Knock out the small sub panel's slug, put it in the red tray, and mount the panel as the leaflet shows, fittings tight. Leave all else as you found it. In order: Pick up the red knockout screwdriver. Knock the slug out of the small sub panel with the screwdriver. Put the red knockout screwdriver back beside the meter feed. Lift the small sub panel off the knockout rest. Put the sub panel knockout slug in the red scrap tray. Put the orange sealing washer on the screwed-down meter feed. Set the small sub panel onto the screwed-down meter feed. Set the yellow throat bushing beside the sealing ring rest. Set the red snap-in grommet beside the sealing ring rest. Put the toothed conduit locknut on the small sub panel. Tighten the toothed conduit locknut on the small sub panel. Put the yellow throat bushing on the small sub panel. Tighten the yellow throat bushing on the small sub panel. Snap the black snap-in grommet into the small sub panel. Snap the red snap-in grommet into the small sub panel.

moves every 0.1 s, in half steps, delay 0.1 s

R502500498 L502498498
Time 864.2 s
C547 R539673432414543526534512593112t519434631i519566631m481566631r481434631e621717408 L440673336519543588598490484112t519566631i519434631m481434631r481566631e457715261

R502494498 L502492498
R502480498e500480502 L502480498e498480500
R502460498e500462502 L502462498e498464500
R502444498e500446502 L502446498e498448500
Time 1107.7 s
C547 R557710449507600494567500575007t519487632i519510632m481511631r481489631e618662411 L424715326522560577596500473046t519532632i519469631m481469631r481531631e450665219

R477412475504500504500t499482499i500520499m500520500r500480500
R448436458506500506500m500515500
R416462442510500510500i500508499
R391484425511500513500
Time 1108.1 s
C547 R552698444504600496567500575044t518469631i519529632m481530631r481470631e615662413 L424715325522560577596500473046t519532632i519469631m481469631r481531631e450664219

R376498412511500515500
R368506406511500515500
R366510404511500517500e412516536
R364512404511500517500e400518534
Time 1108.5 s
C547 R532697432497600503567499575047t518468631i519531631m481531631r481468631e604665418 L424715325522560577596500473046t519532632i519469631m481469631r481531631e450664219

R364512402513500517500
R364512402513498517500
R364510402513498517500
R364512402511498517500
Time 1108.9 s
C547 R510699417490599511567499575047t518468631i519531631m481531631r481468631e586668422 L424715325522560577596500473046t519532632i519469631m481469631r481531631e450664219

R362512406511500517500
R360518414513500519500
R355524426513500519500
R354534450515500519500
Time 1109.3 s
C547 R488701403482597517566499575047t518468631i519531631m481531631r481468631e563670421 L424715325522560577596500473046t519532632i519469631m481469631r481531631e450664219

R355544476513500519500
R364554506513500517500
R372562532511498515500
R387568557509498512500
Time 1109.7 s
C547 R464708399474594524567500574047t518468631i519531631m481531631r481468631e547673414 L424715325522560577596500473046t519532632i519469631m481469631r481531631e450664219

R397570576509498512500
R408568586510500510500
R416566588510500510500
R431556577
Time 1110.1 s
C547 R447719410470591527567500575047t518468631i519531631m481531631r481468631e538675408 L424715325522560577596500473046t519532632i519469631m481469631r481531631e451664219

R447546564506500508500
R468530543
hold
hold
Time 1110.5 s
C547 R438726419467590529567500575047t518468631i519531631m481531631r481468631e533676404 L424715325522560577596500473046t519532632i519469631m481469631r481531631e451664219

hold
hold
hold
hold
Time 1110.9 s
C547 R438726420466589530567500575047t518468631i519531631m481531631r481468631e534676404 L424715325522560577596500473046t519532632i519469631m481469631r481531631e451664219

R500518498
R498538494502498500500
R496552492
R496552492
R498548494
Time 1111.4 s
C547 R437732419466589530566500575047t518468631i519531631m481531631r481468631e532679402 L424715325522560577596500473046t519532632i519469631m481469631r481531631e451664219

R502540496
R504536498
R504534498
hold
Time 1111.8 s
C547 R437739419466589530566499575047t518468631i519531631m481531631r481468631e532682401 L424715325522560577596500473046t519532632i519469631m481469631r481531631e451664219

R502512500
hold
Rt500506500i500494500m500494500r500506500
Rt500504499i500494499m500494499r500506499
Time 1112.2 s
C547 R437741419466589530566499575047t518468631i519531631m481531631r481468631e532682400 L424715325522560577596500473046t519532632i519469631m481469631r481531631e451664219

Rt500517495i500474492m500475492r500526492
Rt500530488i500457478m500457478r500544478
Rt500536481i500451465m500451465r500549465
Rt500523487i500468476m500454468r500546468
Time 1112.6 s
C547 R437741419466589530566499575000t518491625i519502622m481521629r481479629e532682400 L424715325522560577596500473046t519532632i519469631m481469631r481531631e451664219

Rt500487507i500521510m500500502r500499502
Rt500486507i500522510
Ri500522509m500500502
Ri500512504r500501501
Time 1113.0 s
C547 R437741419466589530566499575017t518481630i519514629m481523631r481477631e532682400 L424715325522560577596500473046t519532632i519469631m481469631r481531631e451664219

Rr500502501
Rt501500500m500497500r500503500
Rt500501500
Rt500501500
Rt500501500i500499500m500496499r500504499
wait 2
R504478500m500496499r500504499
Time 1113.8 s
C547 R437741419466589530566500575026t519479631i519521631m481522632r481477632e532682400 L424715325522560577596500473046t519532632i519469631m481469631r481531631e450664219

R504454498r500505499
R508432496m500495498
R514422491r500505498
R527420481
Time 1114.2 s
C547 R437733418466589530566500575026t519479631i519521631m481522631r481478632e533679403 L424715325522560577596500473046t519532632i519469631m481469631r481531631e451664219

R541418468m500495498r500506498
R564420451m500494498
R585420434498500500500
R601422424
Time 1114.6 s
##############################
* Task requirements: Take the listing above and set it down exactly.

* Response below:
Knock out the small sub panel's slug, put it in the red tray, and mount the panel as the leaflet shows, fittings tight. Leave all else as you found it. In order: Pick up the red knockout screwdriver. Knock the slug out of the small sub panel with the screwdriver. Put the red knockout screwdriver back beside the meter feed. Lift the small sub panel off the knockout rest. Put the sub panel knockout slug in the red scrap tray. Put the orange sealing washer on the screwed-down meter feed. Set the small sub panel onto the screwed-down meter feed. Set the yellow throat bushing beside the sealing ring rest. Set the red snap-in grommet beside the sealing ring rest. Put the toothed conduit locknut on the small sub panel. Tighten the toothed conduit locknut on the small sub panel. Put the yellow throat bushing on the small sub panel. Tighten the yellow throat bushing on the small sub panel. Snap the black snap-in grommet into the small sub panel. Snap the red snap-in grommet into the small sub panel.

moves every 0.1 s, in half steps, delay 0.1 s

R502500498 L502498498
Time 864.2 s
C547 R539673432414543526534512593112t519434631i519566631m481566631r481434631e621717408 L440673336519543588598490484112t519566631i519434631m481434631r481566631e457715261

R502494498 L502492498
R502480498e500480502 L502480498e498480500
R502460498e500462502 L502462498e498464500
R502444498e500446502 L502446498e498448500
Time 1107.7 s
C547 R557710449507600494567500575007t519487632i519510632m481511631r481489631e618662411 L424715326522560577596500473046t519532632i519469631m481469631r481531631e450665219

R477412475504500504500t499482499i500520499m500520500r500480500
R448436458506500506500m500515500
R416462442510500510500i500508499
R391484425511500513500
Time 1108.1 s
C547 R552698444504600496567500575044t518469631i519529632m481530631r481470631e615662413 L424715325522560577596500473046t519532632i519469631m481469631r481531631e450664219

R376498412511500515500
R368506406511500515500
R366510404511500517500e412516536
R364512404511500517500e400518534
Time 1108.5 s
C547 R532697432497600503567499575047t518468631i519531631m481531631r481468631e604665418 L424715325522560577596500473046t519532632i519469631m481469631r481531631e450664219

R364512402513500517500
R364512402513498517500
R364510402513498517500
R364512402511498517500
Time 1108.9 s
C547 R510699417490599511567499575047t518468631i519531631m481531631r481468631e586668422 L424715325522560577596500473046t519532632i519469631m481469631r481531631e450664219

R362512406511500517500
R360518414513500519500
R355524426513500519500
R354534450515500519500
Time 1109.3 s
C547 R488701403482597517566499575047t518468631i519531631m481531631r481468631e563670421 L424715325522560577596500473046t519532632i519469631m481469631r481531631e450664219

R355544476513500519500
R364554506513500517500
R372562532511498515500
R387568557509498512500
Time 1109.7 s
C547 R464708399474594524567500574047t518468631i519531631m481531631r481468631e547673414 L424715325522560577596500473046t519532632i519469631m481469631r481531631e450664219

R397570576509498512500
R408568586510500510500
R416566588510500510500
R431556577
Time 1110.1 s
C547 R447719410470591527567500575047t518468631i519531631m481531631r481468631e538675408 L424715325522560577596500473046t519532632i519469631m481469631r481531631e451664219

R447546564506500508500
R468530543
hold
hold
Time 1110.5 s
C547 R438726419467590529567500575047t518468631i519531631m481531631r481468631e533676404 L424715325522560577596500473046t519532632i519469631m481469631r481531631e451664219

hold
hold
hold
hold
Time 1110.9 s
C547 R438726420466589530567500575047t518468631i519531631m481531631r481468631e534676404 L424715325522560577596500473046t519532632i519469631m481469631r481531631e451664219

R500518498
R498538494502498500500
R496552492
R496552492
R498548494
Time 1111.4 s
C547 R437732419466589530566500575047t518468631i519531631m481531631r481468631e532679402 L424715325522560577596500473046t519532632i519469631m481469631r481531631e451664219

R502540496
R504536498
R504534498
hold
Time 1111.8 s
C547 R437739419466589530566499575047t518468631i519531631m481531631r481468631e532682401 L424715325522560577596500473046t519532632i519469631m481469631r481531631e451664219

R502512500
hold
Rt500506500i500494500m500494500r500506500
Rt500504499i500494499m500494499r500506499
Time 1112.2 s
C547 R437741419466589530566499575047t518468631i519531631m481531631r481468631e532682400 L424715325522560577596500473046t519532632i519469631m481469631r481531631e451664219

Rt500517495i500474492m500475492r500526492
Rt500530488i500457478m500457478r500544478
Rt500536481i500451465m500451465r500549465
Rt500523487i500468476m500454468r500546468
Time 1112.6 s
C547 R437741419466589530566499575000t518491625i519502622m481521629r481479629e532682400 L424715325522560577596500473046t519532632i519469631m481469631r481531631e451664219

Rt500487507i500521510m500500502r500499502
Rt500486507i500522510
Ri500522509m500500502
Ri500512504r500501501
Time 1113.0 s
C547 R437741419466589530566499575017t518481630i519514629m481523631r481477631e532682400 L424715325522560577596500473046t519532632i519469631m481469631r481531631e451664219

Rr500502501
Rt501500500m500497500r500503500
Rt500501500
Rt500501500
Rt500501500i500499500m500496499r500504499
wait 2
R504478500m500496499r500504499
Time 1113.8 s
C547 R437741419466589530566500575026t519479631i519521631m481522632r481477632e532682400 L424715325522560577596500473046t519532632i519469631m481469631r481531631e450664219

R504454498r500505499
R508432496m500495498
R514422491r500505498
R527420481
Time 1114.2 s
C547 R437733418466589530566500575026t519479631i519521631m481522631r481478632e533679403 L424715325522560577596500473046t519532632i519469631m481469631r481531631e451664219

R541418468m500495498r500506498
R564420451m500494498
R585420434498500500500
R601422424
Time 1114.6 s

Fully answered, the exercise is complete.